Again, the response of her medical ultrasound technician reiterated to Catherine that she was not, in fact, in control of determining what kind of information would be provided to her. In medical settings the ultrasound technician, along with the radiologist and physician are tasked with determining and disseminating diagnostic information. Even when participants voiced their desire for particular information, the ultimate power to decide remained with medical personnel.

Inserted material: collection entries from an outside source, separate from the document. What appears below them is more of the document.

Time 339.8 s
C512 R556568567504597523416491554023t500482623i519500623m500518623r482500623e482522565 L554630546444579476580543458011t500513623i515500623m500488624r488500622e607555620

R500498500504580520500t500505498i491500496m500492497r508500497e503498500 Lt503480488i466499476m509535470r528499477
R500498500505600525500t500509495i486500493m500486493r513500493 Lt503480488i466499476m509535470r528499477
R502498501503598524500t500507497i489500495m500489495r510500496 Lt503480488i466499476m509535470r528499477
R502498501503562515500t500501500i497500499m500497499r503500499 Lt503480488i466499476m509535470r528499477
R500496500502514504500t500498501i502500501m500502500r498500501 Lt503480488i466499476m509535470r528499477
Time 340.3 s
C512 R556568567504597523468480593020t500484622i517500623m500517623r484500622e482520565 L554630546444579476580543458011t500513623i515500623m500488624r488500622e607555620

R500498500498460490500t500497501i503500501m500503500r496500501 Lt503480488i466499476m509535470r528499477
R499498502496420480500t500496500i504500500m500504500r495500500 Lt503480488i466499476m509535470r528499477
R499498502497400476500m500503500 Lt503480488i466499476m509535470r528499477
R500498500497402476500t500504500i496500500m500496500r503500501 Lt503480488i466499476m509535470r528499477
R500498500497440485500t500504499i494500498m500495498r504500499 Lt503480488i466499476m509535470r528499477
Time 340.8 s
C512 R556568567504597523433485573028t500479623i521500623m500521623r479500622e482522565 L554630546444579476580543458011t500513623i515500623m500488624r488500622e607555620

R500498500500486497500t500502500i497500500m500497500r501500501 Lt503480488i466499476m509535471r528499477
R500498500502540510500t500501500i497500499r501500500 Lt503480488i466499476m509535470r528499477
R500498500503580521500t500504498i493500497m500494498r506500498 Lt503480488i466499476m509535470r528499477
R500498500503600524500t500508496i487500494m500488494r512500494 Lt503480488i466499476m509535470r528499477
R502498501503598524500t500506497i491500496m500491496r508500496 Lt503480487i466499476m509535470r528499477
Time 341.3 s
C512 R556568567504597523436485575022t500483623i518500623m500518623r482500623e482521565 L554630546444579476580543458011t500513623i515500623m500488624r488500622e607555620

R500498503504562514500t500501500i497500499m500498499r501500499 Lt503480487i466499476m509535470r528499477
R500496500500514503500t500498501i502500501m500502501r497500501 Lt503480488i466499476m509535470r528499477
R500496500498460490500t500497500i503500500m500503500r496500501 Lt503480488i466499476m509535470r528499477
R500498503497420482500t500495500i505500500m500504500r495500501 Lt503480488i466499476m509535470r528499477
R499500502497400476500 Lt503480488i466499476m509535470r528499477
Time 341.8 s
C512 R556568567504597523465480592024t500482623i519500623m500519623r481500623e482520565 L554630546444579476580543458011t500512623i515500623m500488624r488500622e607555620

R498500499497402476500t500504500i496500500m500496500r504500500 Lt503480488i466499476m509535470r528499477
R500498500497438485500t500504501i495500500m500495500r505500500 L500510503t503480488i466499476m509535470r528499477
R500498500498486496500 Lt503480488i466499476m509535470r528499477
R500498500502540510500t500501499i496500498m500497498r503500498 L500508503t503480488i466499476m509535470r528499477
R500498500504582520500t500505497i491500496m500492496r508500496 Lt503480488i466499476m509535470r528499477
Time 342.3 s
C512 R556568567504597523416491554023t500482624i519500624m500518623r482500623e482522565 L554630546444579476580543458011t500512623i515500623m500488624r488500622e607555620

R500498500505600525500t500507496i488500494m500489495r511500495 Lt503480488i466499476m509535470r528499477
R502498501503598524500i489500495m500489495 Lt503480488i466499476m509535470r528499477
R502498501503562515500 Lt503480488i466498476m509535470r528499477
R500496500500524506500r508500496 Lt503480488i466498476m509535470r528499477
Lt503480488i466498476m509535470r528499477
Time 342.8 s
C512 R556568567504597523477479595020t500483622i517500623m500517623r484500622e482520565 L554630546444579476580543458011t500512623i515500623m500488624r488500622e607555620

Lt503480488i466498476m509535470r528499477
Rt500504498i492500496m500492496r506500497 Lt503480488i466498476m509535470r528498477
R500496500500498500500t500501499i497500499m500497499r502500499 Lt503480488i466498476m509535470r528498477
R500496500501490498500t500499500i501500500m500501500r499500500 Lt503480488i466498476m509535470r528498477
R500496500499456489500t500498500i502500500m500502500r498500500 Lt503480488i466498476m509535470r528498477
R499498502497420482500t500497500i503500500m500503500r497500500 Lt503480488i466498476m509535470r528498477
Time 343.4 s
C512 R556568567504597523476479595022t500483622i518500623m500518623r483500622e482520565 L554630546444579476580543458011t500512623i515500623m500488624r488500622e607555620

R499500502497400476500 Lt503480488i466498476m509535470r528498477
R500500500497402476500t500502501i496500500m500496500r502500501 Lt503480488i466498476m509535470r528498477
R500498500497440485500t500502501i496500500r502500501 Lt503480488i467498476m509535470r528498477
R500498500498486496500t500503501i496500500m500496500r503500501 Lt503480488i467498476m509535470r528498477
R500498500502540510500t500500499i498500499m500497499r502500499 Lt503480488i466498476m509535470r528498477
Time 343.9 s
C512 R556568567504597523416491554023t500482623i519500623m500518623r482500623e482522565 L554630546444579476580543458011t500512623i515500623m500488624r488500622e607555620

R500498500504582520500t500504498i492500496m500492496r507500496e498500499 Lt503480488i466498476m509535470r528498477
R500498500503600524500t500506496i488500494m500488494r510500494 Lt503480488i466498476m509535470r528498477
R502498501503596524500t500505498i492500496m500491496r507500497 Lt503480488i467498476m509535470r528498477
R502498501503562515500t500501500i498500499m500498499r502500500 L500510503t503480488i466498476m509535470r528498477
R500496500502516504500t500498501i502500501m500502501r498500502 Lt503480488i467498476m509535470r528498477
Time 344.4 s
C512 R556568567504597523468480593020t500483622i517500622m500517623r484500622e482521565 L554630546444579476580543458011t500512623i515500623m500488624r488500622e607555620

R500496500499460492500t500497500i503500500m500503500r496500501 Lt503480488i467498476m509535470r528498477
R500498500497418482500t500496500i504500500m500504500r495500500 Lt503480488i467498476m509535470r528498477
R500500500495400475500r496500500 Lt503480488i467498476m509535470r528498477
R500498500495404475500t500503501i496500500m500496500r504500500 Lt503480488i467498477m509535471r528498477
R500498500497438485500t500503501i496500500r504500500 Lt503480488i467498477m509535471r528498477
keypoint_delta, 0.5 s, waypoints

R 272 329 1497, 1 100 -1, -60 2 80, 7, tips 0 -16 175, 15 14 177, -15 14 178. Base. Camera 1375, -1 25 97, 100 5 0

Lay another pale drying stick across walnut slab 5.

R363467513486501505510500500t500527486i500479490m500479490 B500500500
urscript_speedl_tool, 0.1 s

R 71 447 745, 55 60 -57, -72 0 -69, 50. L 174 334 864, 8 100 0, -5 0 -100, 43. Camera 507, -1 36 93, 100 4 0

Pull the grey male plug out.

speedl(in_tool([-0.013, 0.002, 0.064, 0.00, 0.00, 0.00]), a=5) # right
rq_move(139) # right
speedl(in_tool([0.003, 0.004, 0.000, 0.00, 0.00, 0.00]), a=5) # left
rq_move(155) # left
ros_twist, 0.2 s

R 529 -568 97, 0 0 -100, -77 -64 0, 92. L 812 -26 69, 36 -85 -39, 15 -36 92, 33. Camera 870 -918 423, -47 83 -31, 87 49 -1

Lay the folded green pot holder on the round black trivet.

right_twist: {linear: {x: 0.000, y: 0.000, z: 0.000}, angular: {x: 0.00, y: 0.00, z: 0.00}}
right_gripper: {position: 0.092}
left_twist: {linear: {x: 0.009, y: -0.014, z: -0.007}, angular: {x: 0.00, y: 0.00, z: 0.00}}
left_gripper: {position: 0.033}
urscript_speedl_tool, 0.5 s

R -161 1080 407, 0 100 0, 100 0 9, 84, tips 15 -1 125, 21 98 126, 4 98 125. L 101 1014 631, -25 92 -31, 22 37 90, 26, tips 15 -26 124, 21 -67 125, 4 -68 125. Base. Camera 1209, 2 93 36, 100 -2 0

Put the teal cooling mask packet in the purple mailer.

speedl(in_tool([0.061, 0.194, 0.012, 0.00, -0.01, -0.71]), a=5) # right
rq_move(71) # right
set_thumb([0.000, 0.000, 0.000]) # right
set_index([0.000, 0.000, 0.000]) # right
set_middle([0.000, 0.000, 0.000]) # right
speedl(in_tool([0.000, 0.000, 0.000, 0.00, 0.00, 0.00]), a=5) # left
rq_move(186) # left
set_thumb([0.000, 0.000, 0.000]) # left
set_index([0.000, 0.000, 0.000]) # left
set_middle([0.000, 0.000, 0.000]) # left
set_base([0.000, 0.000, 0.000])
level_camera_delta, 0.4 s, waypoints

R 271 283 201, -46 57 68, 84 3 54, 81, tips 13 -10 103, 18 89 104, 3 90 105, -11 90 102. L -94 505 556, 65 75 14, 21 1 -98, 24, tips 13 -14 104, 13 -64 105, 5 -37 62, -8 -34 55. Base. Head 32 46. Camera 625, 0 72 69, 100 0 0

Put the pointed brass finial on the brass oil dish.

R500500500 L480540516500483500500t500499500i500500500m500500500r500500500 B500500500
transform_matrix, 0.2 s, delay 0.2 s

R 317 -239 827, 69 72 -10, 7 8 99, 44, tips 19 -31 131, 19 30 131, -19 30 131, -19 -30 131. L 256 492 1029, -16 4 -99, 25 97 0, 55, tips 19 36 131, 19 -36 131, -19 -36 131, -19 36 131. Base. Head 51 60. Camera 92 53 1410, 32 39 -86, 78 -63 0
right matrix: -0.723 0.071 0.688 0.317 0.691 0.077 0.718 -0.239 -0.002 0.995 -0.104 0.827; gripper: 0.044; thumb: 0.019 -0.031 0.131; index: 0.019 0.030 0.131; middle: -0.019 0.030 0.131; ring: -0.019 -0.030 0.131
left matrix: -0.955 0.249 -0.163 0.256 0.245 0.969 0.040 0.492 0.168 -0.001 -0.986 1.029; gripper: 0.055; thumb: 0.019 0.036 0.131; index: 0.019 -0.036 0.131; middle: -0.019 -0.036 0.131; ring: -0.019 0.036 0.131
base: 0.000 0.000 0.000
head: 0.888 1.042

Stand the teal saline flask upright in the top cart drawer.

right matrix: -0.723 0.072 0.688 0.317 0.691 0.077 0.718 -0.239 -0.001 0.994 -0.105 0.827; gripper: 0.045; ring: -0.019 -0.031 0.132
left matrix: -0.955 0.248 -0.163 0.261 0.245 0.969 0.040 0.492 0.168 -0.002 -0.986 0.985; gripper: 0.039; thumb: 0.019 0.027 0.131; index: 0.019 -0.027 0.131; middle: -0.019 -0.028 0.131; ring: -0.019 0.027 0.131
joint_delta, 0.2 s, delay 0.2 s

Some participants felt very strongly about women being able to obtain the information they desire from medical ultrasound. Both Monique and Jamie, who were otherwise connected to the healthcare profession, were critical of the medical profession for what they felt was an

unnecessary withholding of information. Monique was highly critical of the medical profession for refusing to provide women with the information they desired. She posited,

I am a strong proponent of people having the information that they want out of healthcare. Like, I read this blog online where people were like, you know, mothers

shouldn’t be able to find out the sex of their baby because, you know - and they go into all these long arguments about abortion and child selection, and to me, that’s not the argument. The argument is, in what other scenario is it okay for, umm, somebody who wants information about their own health or the health of their child to be told, ‘I have the information, but you’re not allowed to have it’ by their healthcare provider? Never. I can’t think of another one. So why is it suddenly okay when it comes to pregnancy and your own children, that people find it okay to withhold that information?

For Monique, an awareness that healthcare providers have access to information, and thus

control over disseminating it, presents a major issue in terms of patient rights. She clearly viewed sex determination as diagnostic information that should be made available to those who desire it. Monique touched on the major argument against radiologists and ultrasound technicians

providing fetal sex information to women, which is that it makes possible sex selective abortion. This argument has led numerous medical and governmental institutions to condemn the practice of releasing sex information to women and families prior to 20 weeks gestation, which is the legal cutoff in Canada for women to obtain non-medically indicated abortions (Health Canada, 2003; Weir, 2006). It is clear that, for Monique, this was not an acceptable argument. She viewed the larger issue as women being given a choice in terms of information regarding their health and the health of their children.

Although Jamie did not wish to find out the sex of her fetus prior to birth, she felt strongly that those who did should be given that information without question. Her concern had more to do with her ability to view her fetus via ultrasound, on demand. Because she had experienced fertility issues and became connected to online networks of women with similar experiences, Jamie had come to expect a certain number of ultrasounds. After becoming pregnant naturally, she found out she would only receive two routine medical ultrasounds. She explained,

This was predominantly from the fertility website...those women tended to talk about a lot of ultrasounds, right? And so when I went - and I ended up with a midwife - and I’m like, really? Two ultrasounds? That’s it? Like, I was kind of disappointed that I wouldn’t get to see my baby every month, like, what do you mean? And so when I found out that I could pay for, and have this option, I said “Well, why not?”

Jamie’s concern was not necessarily for specific medical information, but for the opportunity to see her fetus via ultrasound. Because elective ultrasounds are not available through the

healthcare system, Jamie was happy to discover that the option existed for her as a consumer.

The above responses indicate that participants felt distanced from medical decision making. A lack of control over the experience of ultrasound and the information provided, promoted

participants to seek out a consumer alternative. The framing of elective ultrasound as a consumer alternative to prenatal ultrasound in medical settings will be discussed in the following chapter.